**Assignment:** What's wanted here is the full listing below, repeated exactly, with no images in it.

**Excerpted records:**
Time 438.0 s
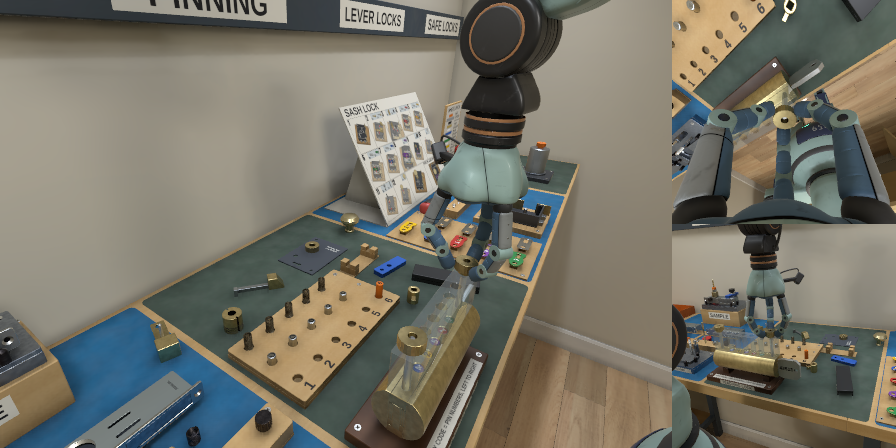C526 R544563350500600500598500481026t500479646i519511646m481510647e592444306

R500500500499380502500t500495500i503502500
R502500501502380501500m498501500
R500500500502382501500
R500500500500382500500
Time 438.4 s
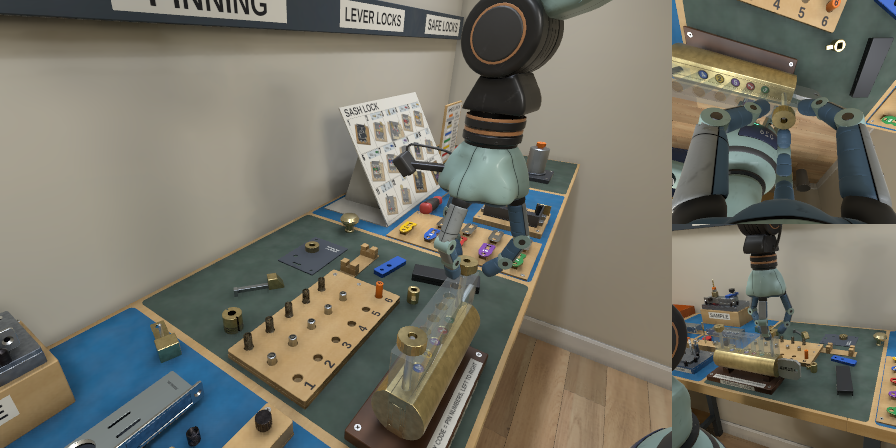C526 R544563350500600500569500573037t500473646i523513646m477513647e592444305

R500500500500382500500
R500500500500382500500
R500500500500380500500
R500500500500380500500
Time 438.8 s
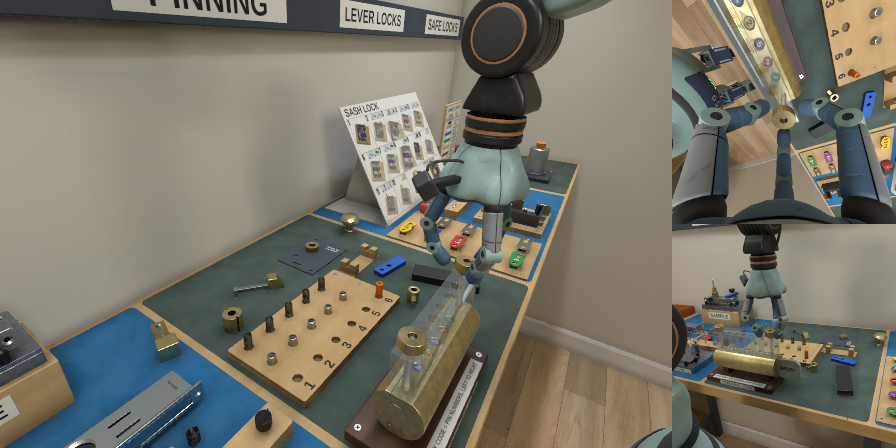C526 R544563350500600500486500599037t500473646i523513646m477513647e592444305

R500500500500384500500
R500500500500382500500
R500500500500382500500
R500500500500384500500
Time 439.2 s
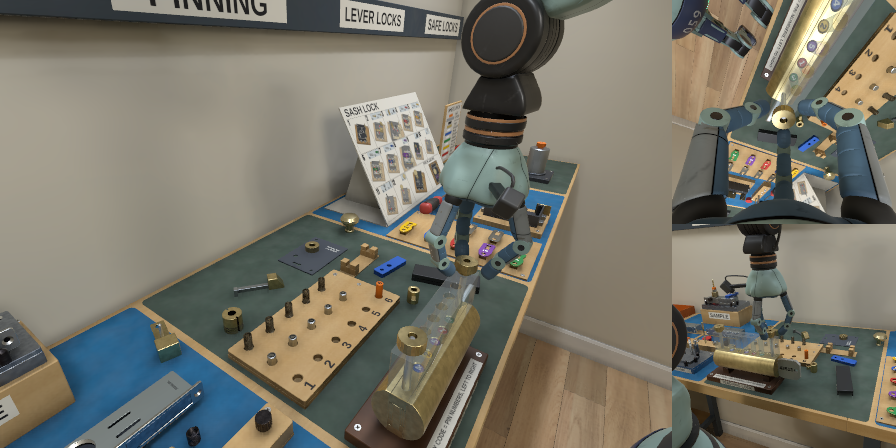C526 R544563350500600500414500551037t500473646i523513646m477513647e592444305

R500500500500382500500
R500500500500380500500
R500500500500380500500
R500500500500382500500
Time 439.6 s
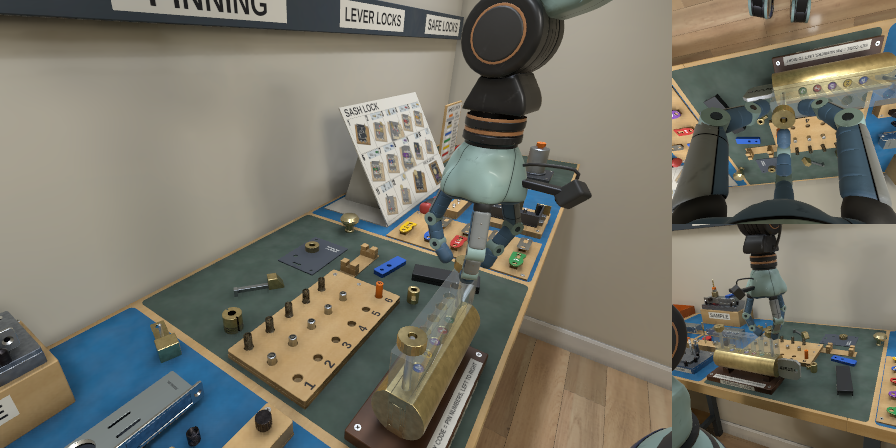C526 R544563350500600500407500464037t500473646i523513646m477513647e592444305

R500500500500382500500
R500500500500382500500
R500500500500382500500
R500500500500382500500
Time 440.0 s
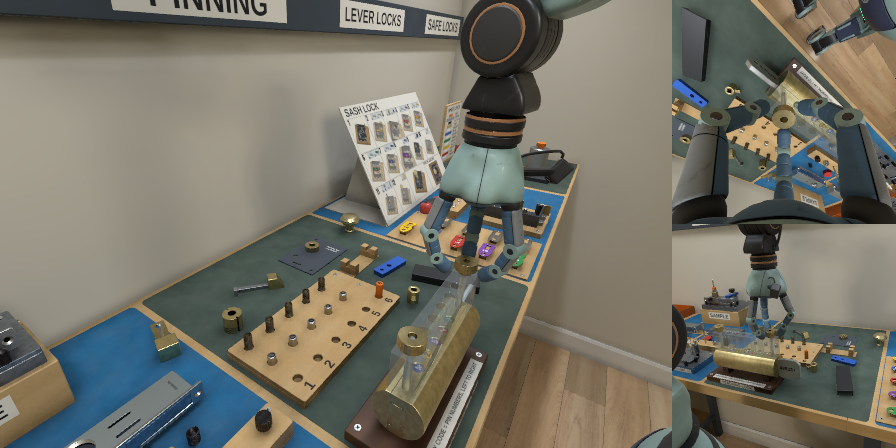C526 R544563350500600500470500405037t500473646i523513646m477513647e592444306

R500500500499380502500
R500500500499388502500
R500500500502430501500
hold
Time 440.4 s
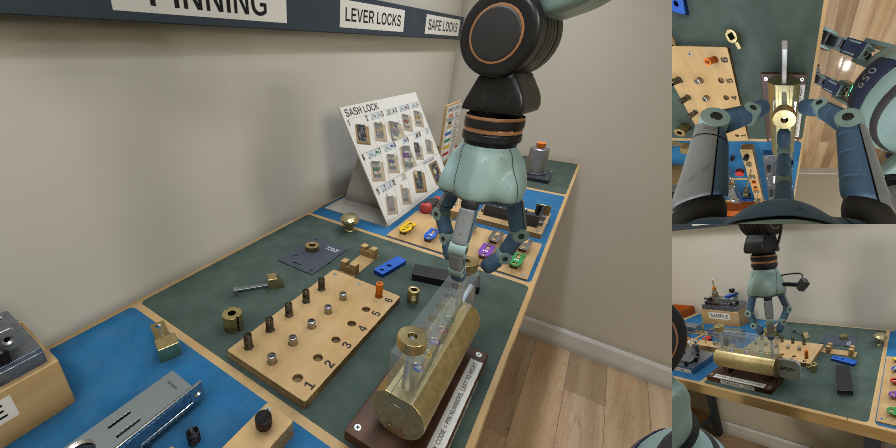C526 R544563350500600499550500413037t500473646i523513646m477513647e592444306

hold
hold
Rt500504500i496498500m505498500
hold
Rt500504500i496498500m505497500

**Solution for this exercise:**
Time 438.0 s
C526 R544563350500600500598500481026t500479646i519511646m481510647e592444306

R500500500499380502500t500495500i503502500
R502500501502380501500m498501500
R500500500502382501500
R500500500500382500500
Time 438.4 s
C526 R544563350500600500569500573037t500473646i523513646m477513647e592444305

R500500500500382500500
R500500500500382500500
R500500500500380500500
R500500500500380500500
Time 438.8 s
C526 R544563350500600500486500599037t500473646i523513646m477513647e592444305

R500500500500384500500
R500500500500382500500
R500500500500382500500
R500500500500384500500
Time 439.2 s
C526 R544563350500600500414500551037t500473646i523513646m477513647e592444305

R500500500500382500500
R500500500500380500500
R500500500500380500500
R500500500500382500500
Time 439.6 s
C526 R544563350500600500407500464037t500473646i523513646m477513647e592444305

R500500500500382500500
R500500500500382500500
R500500500500382500500
R500500500500382500500
Time 440.0 s
C526 R544563350500600500470500405037t500473646i523513646m477513647e592444306

R500500500499380502500
R500500500499388502500
R500500500502430501500
hold
Time 440.4 s
C526 R544563350500600499550500413037t500473646i523513646m477513647e592444306

hold
hold
Rt500504500i496498500m505498500
hold
Rt500504500i496498500m505497500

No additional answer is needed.